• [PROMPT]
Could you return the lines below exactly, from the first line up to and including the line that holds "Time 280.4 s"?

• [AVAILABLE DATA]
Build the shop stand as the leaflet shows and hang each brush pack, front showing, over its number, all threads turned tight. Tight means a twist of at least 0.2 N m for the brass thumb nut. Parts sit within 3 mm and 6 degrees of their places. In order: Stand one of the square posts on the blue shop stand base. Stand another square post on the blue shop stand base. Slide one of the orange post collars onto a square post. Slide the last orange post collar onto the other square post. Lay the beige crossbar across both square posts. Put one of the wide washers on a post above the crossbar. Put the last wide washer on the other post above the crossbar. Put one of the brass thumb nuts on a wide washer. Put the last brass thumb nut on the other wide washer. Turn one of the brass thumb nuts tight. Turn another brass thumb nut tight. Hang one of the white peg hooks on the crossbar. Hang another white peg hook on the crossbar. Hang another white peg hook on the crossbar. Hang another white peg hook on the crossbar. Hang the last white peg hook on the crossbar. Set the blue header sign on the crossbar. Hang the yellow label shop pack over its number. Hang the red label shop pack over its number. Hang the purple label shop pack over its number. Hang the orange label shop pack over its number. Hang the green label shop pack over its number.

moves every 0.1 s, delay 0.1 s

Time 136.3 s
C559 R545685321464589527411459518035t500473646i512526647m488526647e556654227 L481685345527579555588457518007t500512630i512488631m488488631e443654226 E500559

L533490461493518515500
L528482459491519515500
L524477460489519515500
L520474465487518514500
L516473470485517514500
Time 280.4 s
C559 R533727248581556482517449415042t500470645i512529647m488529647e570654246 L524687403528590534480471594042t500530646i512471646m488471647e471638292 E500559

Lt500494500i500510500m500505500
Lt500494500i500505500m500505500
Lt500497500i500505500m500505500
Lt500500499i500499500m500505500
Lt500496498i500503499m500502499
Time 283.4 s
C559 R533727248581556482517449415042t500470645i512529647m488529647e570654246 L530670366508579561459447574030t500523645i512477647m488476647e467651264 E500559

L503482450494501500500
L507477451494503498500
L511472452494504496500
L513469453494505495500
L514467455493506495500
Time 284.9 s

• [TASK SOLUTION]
Build the shop stand as the leaflet shows and hang each brush pack, front showing, over its number, all threads turned tight. Tight means a twist of at least 0.2 N m for the brass thumb nut. Parts sit within 3 mm and 6 degrees of their places. In order: Stand one of the square posts on the blue shop stand base. Stand another square post on the blue shop stand base. Slide one of the orange post collars onto a square post. Slide the last orange post collar onto the other square post. Lay the beige crossbar across both square posts. Put one of the wide washers on a post above the crossbar. Put the last wide washer on the other post above the crossbar. Put one of the brass thumb nuts on a wide washer. Put the last brass thumb nut on the other wide washer. Turn one of the brass thumb nuts tight. Turn another brass thumb nut tight. Hang one of the white peg hooks on the crossbar. Hang another white peg hook on the crossbar. Hang another white peg hook on the crossbar. Hang another white peg hook on the crossbar. Hang the last white peg hook on the crossbar. Set the blue header sign on the crossbar. Hang the yellow label shop pack over its number. Hang the red label shop pack over its number. Hang the purple label shop pack over its number. Hang the orange label shop pack over its number. Hang the green label shop pack over its number.

moves every 0.1 s, delay 0.1 s

Time 136.3 s
C559 R545685321464589527411459518035t500473646i512526647m488526647e556654227 L481685345527579555588457518007t500512630i512488631m488488631e443654226 E500559

L533490461493518515500
L528482459491519515500
L524477460489519515500
L520474465487518514500
L516473470485517514500
Time 280.4 s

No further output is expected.